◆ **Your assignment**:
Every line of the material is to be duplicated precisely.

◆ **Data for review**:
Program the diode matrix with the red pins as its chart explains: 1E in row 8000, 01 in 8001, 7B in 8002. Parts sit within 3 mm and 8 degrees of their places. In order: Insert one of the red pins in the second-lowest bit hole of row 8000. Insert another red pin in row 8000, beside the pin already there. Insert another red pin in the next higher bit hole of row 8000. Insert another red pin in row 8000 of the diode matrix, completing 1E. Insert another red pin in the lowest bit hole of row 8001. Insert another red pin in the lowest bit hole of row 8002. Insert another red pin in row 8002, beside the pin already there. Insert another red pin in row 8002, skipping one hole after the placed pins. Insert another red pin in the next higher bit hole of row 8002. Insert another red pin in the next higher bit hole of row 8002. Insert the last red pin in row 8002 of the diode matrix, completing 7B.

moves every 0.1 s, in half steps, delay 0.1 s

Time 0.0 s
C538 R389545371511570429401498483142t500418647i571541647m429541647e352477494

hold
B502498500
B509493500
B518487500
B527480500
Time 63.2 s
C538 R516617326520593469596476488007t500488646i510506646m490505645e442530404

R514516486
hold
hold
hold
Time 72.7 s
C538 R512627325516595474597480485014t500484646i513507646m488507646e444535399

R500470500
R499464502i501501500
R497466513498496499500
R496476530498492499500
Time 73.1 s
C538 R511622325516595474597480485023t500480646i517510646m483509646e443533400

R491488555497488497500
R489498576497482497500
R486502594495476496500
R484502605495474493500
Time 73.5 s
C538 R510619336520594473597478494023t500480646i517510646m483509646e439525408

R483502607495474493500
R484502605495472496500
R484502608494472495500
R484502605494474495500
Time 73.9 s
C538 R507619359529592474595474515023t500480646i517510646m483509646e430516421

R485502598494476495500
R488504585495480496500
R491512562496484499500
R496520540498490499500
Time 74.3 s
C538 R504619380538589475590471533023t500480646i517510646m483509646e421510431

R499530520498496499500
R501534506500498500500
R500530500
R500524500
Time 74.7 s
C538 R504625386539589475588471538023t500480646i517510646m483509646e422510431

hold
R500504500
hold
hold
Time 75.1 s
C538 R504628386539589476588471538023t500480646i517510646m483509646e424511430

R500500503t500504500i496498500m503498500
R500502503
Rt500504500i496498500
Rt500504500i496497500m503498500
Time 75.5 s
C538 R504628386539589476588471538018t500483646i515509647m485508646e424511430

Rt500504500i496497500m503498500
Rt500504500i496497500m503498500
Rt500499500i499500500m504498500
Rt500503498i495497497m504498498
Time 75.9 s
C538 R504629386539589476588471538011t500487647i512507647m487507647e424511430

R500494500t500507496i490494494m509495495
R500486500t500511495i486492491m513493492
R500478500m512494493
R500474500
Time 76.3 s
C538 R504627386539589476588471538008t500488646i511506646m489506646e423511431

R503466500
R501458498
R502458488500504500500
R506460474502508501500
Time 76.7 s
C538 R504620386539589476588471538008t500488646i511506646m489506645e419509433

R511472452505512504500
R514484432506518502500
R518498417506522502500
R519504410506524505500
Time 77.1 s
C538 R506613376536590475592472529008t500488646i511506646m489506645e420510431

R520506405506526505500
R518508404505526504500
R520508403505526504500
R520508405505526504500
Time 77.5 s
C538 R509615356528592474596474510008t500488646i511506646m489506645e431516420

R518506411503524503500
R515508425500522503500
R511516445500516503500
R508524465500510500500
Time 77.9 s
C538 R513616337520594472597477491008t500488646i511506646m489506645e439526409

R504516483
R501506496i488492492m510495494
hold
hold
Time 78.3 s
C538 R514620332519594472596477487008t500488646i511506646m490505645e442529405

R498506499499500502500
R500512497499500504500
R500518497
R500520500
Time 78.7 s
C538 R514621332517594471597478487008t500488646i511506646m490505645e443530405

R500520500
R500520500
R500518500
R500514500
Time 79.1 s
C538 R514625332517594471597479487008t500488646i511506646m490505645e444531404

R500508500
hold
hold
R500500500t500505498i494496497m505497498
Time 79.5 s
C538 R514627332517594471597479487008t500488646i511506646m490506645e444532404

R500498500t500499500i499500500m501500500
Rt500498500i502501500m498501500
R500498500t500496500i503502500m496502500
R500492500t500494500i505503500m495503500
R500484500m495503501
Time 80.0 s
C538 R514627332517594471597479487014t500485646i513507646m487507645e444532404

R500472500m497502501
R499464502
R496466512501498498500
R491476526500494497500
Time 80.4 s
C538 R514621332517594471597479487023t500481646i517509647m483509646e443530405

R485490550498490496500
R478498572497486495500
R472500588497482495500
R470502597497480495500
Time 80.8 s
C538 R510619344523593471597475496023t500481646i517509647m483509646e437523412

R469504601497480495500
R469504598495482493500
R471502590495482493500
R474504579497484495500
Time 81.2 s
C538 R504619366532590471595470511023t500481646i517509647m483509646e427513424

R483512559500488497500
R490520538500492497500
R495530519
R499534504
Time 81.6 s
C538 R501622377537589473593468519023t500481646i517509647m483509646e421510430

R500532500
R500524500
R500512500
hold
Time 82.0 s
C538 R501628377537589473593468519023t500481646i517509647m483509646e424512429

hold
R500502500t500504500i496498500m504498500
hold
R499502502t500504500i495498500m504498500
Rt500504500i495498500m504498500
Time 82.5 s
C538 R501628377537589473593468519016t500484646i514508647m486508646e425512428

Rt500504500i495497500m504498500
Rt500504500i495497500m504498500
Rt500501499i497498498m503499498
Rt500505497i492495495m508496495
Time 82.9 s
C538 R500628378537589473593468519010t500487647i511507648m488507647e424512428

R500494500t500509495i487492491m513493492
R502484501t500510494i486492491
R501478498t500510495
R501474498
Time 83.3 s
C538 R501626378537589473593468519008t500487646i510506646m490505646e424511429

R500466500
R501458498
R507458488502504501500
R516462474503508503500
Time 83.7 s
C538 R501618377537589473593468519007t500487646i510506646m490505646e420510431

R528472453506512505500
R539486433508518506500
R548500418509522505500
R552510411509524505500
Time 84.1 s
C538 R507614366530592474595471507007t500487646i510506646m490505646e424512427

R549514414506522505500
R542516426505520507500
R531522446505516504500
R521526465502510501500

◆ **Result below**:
Program the diode matrix with the red pins as its chart explains: 1E in row 8000, 01 in 8001, 7B in 8002. Parts sit within 3 mm and 8 degrees of their places. In order: Insert one of the red pins in the second-lowest bit hole of row 8000. Insert another red pin in row 8000, beside the pin already there. Insert another red pin in the next higher bit hole of row 8000. Insert another red pin in row 8000 of the diode matrix, completing 1E. Insert another red pin in the lowest bit hole of row 8001. Insert another red pin in the lowest bit hole of row 8002. Insert another red pin in row 8002, beside the pin already there. Insert another red pin in row 8002, skipping one hole after the placed pins. Insert another red pin in the next higher bit hole of row 8002. Insert another red pin in the next higher bit hole of row 8002. Insert the last red pin in row 8002 of the diode matrix, completing 7B.

moves every 0.1 s, in half steps, delay 0.1 s

Time 0.0 s
C538 R389545371511570429401498483142t500418647i571541647m429541647e352477494

hold
B502498500
B509493500
B518487500
B527480500
Time 63.2 s
C538 R516617326520593469596476488007t500488646i510506646m490505645e442530404

R514516486
hold
hold
hold
Time 72.7 s
C538 R512627325516595474597480485014t500484646i513507646m488507646e444535399

R500470500
R499464502i501501500
R497466513498496499500
R496476530498492499500
Time 73.1 s
C538 R511622325516595474597480485023t500480646i517510646m483509646e443533400

R491488555497488497500
R489498576497482497500
R486502594495476496500
R484502605495474493500
Time 73.5 s
C538 R510619336520594473597478494023t500480646i517510646m483509646e439525408

R483502607495474493500
R484502605495472496500
R484502608494472495500
R484502605494474495500
Time 73.9 s
C538 R507619359529592474595474515023t500480646i517510646m483509646e430516421

R485502598494476495500
R488504585495480496500
R491512562496484499500
R496520540498490499500
Time 74.3 s
C538 R504619380538589475590471533023t500480646i517510646m483509646e421510431

R499530520498496499500
R501534506500498500500
R500530500
R500524500
Time 74.7 s
C538 R504625386539589475588471538023t500480646i517510646m483509646e422510431

hold
R500504500
hold
hold
Time 75.1 s
C538 R504628386539589476588471538023t500480646i517510646m483509646e424511430

R500500503t500504500i496498500m503498500
R500502503
Rt500504500i496498500
Rt500504500i496497500m503498500
Time 75.5 s
C538 R504628386539589476588471538018t500483646i515509647m485508646e424511430

Rt500504500i496497500m503498500
Rt500504500i496497500m503498500
Rt500499500i499500500m504498500
Rt500503498i495497497m504498498
Time 75.9 s
C538 R504629386539589476588471538011t500487647i512507647m487507647e424511430

R500494500t500507496i490494494m509495495
R500486500t500511495i486492491m513493492
R500478500m512494493
R500474500
Time 76.3 s
C538 R504627386539589476588471538008t500488646i511506646m489506646e423511431

R503466500
R501458498
R502458488500504500500
R506460474502508501500
Time 76.7 s
C538 R504620386539589476588471538008t500488646i511506646m489506645e419509433

R511472452505512504500
R514484432506518502500
R518498417506522502500
R519504410506524505500
Time 77.1 s
C538 R506613376536590475592472529008t500488646i511506646m489506645e420510431

R520506405506526505500
R518508404505526504500
R520508403505526504500
R520508405505526504500
Time 77.5 s
C538 R509615356528592474596474510008t500488646i511506646m489506645e431516420

R518506411503524503500
R515508425500522503500
R511516445500516503500
R508524465500510500500
Time 77.9 s
C538 R513616337520594472597477491008t500488646i511506646m489506645e439526409

R504516483
R501506496i488492492m510495494
hold
hold
Time 78.3 s
C538 R514620332519594472596477487008t500488646i511506646m490505645e442529405

R498506499499500502500
R500512497499500504500
R500518497
R500520500
Time 78.7 s
C538 R514621332517594471597478487008t500488646i511506646m490505645e443530405

R500520500
R500520500
R500518500
R500514500
Time 79.1 s
C538 R514625332517594471597479487008t500488646i511506646m490505645e444531404

R500508500
hold
hold
R500500500t500505498i494496497m505497498
Time 79.5 s
C538 R514627332517594471597479487008t500488646i511506646m490506645e444532404

R500498500t500499500i499500500m501500500
Rt500498500i502501500m498501500
R500498500t500496500i503502500m496502500
R500492500t500494500i505503500m495503500
R500484500m495503501
Time 80.0 s
C538 R514627332517594471597479487014t500485646i513507646m487507645e444532404

R500472500m497502501
R499464502
R496466512501498498500
R491476526500494497500
Time 80.4 s
C538 R514621332517594471597479487023t500481646i517509647m483509646e443530405

R485490550498490496500
R478498572497486495500
R472500588497482495500
R470502597497480495500
Time 80.8 s
C538 R510619344523593471597475496023t500481646i517509647m483509646e437523412

R469504601497480495500
R469504598495482493500
R471502590495482493500
R474504579497484495500
Time 81.2 s
C538 R504619366532590471595470511023t500481646i517509647m483509646e427513424

R483512559500488497500
R490520538500492497500
R495530519
R499534504
Time 81.6 s
C538 R501622377537589473593468519023t500481646i517509647m483509646e421510430

R500532500
R500524500
R500512500
hold
Time 82.0 s
C538 R501628377537589473593468519023t500481646i517509647m483509646e424512429

hold
R500502500t500504500i496498500m504498500
hold
R499502502t500504500i495498500m504498500
Rt500504500i495498500m504498500
Time 82.5 s
C538 R501628377537589473593468519016t500484646i514508647m486508646e425512428

Rt500504500i495497500m504498500
Rt500504500i495497500m504498500
Rt500501499i497498498m503499498
Rt500505497i492495495m508496495
Time 82.9 s
C538 R500628378537589473593468519010t500487647i511507648m488507647e424512428

R500494500t500509495i487492491m513493492
R502484501t500510494i486492491
R501478498t500510495
R501474498
Time 83.3 s
C538 R501626378537589473593468519008t500487646i510506646m490505646e424511429

R500466500
R501458498
R507458488502504501500
R516462474503508503500
Time 83.7 s
C538 R501618377537589473593468519007t500487646i510506646m490505646e420510431

R528472453506512505500
R539486433508518506500
R548500418509522505500
R552510411509524505500
Time 84.1 s
C538 R507614366530592474595471507007t500487646i510506646m490505646e424512427

R549514414506522505500
R542516426505520507500
R531522446505516504500
R521526465502510501500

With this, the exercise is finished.